The marquis persuaded Johann to sign an agreement handing over first rights to all his mathematical discoveries. Johann had just married and needed financial support. But then l’Hospital published a book on mathematical analysis, presenting as his own many results discovered by Bernoulli. In particular, the book contained a theorem about evaluating expressions of the form 0/0 which, to this day, is called l’Hospital’s Rule.
Évariste Galois lay bleeding on the duelling field. Not yet 21, he would soon be dead. The facts are murky, but he may have been tricked by a political opponent into a duel. A staunch republican, Galois was imprisoned for six months for his political activities. The night before the duel, reputedly over a young lady, Galois feverishly wrote down some of his most original and ground-breaking mathematical ideas. He perished in obscurity, and it would be another 15 years before the brilliance of his work was recognised.

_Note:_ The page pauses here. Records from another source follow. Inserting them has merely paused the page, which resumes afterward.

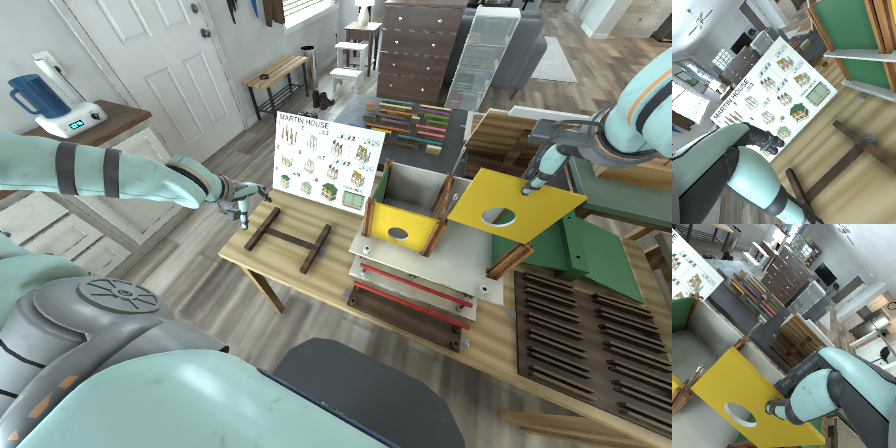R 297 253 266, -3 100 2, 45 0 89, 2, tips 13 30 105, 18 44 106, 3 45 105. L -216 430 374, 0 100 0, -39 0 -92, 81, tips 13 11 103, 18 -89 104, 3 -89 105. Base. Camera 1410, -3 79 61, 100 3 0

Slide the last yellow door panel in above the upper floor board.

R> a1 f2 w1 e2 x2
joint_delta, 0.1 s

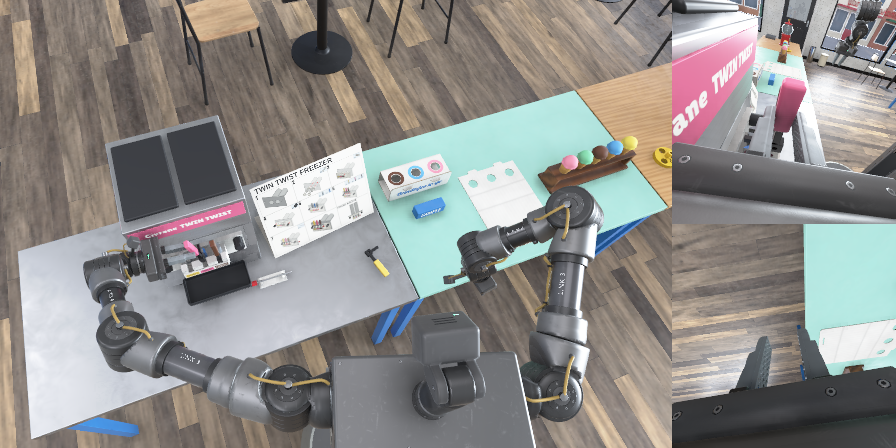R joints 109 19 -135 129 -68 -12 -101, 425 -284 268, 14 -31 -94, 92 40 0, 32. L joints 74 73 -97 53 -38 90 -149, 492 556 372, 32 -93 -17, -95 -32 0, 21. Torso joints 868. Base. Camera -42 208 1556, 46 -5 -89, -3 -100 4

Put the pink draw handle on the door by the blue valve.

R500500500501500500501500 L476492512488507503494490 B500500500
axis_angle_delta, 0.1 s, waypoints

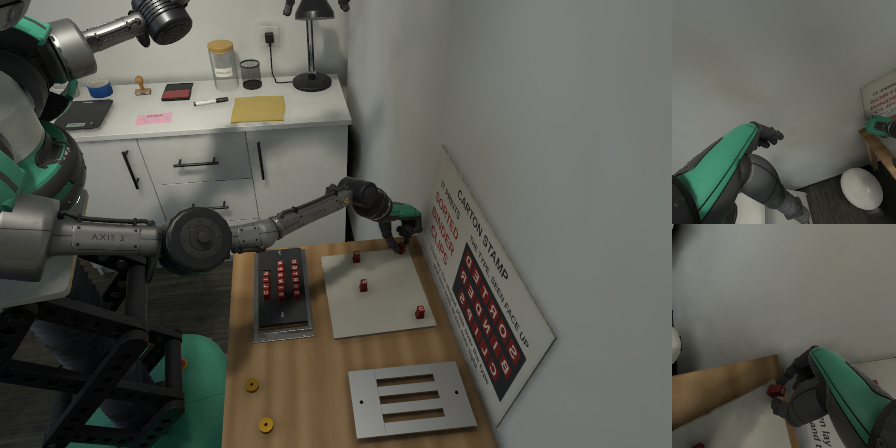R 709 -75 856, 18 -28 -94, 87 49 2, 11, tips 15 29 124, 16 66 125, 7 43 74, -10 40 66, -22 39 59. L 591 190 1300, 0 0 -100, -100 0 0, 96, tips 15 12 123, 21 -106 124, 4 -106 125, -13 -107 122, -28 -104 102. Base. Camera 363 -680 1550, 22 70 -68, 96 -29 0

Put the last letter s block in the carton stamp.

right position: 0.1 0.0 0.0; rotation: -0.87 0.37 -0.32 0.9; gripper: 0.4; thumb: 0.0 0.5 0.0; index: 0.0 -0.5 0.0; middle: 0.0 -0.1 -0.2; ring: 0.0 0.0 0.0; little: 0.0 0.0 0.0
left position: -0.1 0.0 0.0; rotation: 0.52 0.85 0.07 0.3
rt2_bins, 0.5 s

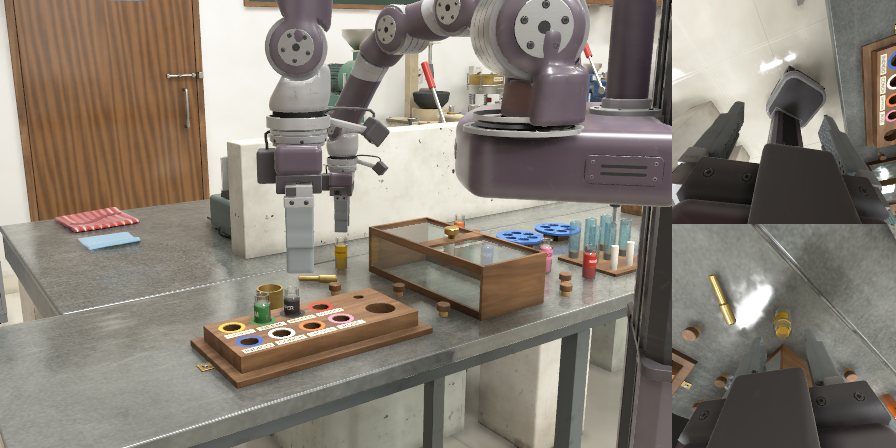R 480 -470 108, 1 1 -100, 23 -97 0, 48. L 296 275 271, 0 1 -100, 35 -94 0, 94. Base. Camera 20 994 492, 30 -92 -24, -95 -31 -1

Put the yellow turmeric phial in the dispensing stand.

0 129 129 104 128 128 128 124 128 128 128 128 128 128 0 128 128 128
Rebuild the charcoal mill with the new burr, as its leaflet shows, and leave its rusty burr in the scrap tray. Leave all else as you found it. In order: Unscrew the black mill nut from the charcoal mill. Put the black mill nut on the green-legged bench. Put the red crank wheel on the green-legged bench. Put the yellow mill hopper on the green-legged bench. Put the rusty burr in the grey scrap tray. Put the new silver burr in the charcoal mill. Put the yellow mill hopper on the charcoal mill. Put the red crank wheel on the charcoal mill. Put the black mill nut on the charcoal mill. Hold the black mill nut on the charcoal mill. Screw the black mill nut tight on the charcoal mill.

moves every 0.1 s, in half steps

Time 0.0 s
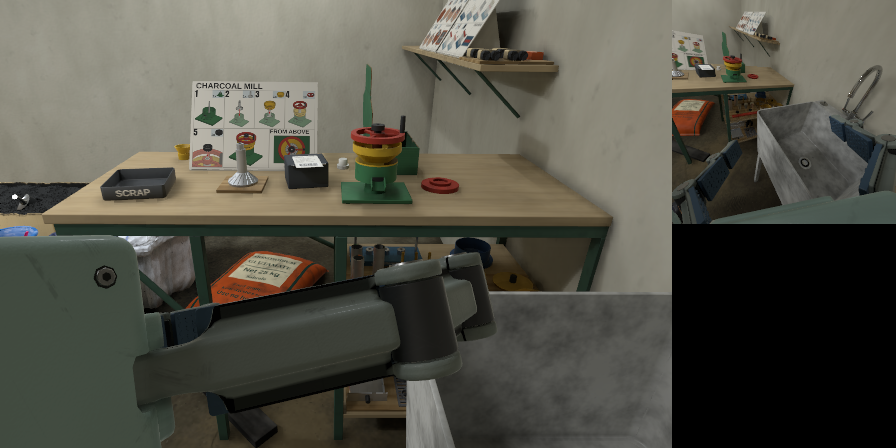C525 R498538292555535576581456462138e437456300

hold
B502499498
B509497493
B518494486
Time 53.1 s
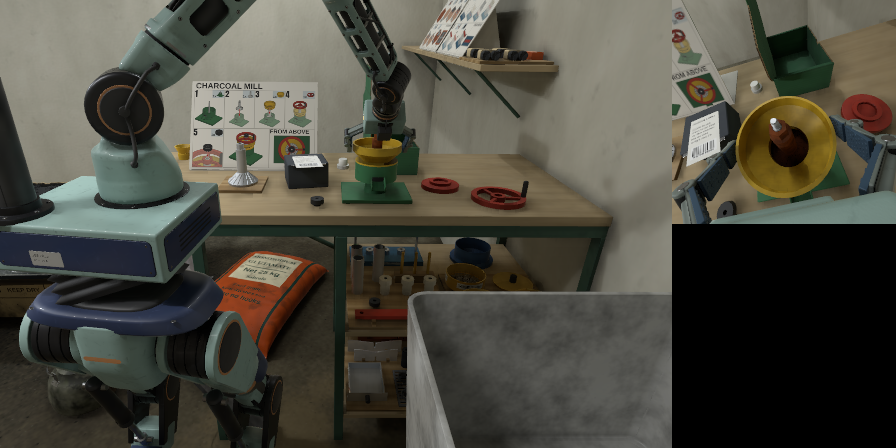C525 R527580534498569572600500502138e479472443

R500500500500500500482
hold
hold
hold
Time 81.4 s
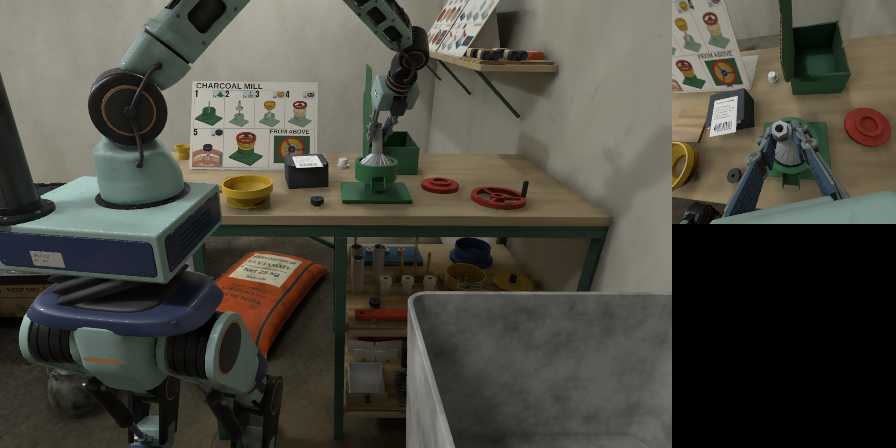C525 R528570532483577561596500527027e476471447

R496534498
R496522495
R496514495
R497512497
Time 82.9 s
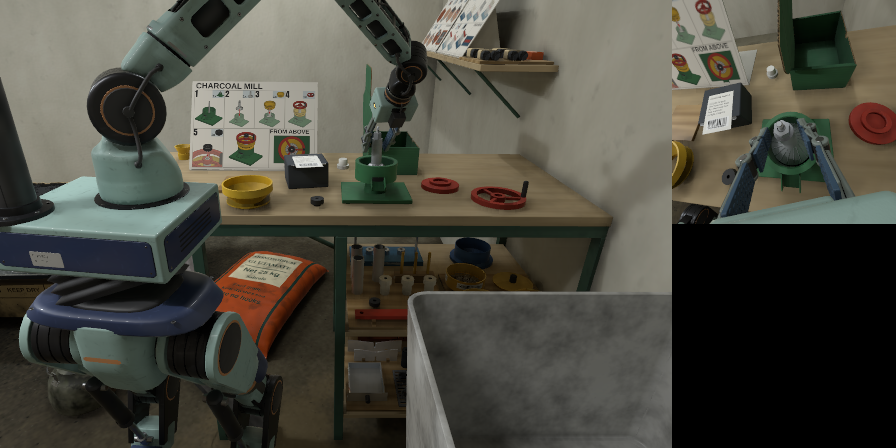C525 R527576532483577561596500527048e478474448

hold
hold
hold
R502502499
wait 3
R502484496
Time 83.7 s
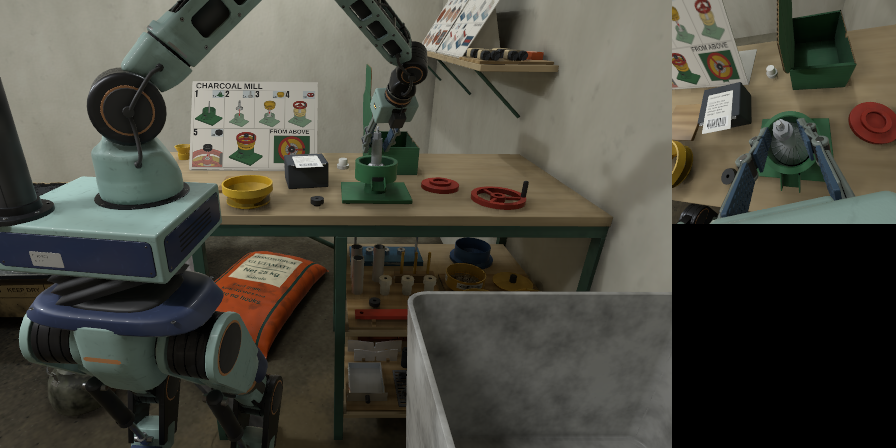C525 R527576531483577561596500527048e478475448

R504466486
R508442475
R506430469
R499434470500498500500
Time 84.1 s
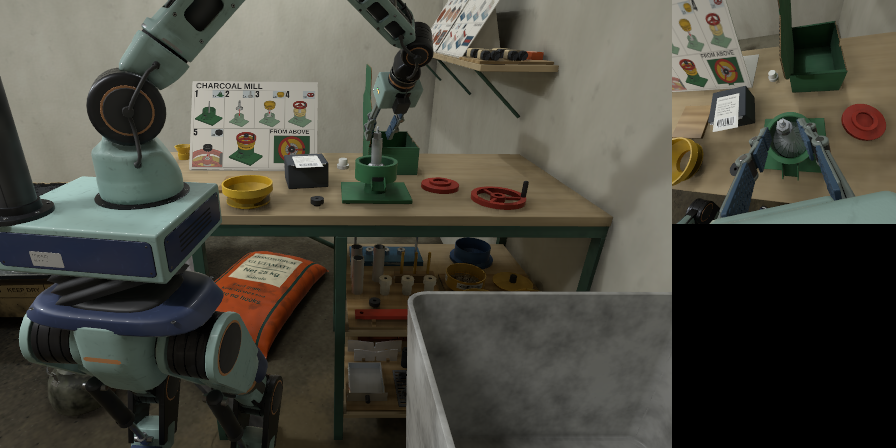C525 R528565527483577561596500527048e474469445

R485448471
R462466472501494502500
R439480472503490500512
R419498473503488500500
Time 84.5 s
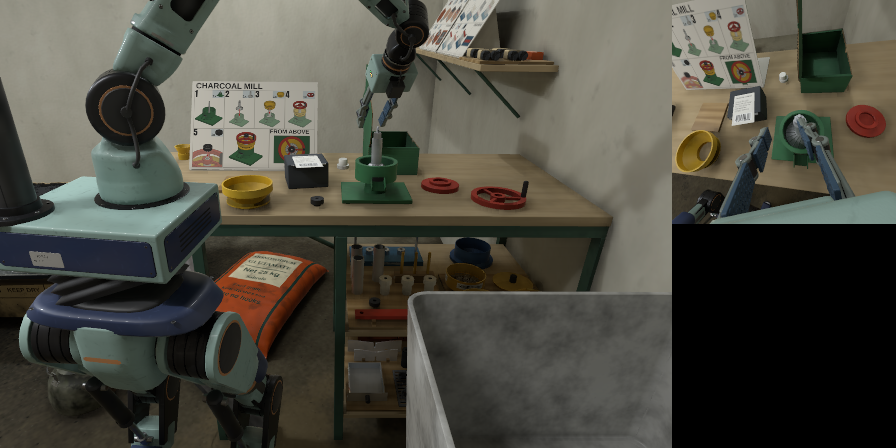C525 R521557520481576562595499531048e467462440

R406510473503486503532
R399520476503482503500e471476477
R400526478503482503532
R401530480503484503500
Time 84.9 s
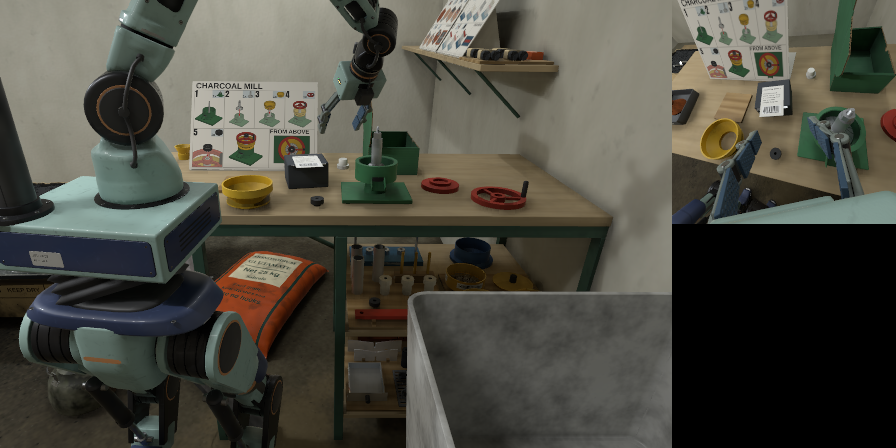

Georg Cantor invented, or discovered, a rich hierarchy of infinite quantities. But along with infinity invariably comes paradox. Conservative mathematicians strenuously resisted Cantor's new ideas, launching ad hominem attacks against him.
The most virulent criticism came from Leopold Kronecker, who blocked Cantor's publications and obstructed him from obtaining a position in Berlin. Kronecker's vindictiveness over a 10-year period contributed to Cantor's nervous collapse. In 1918, Cantor died in a mental institution.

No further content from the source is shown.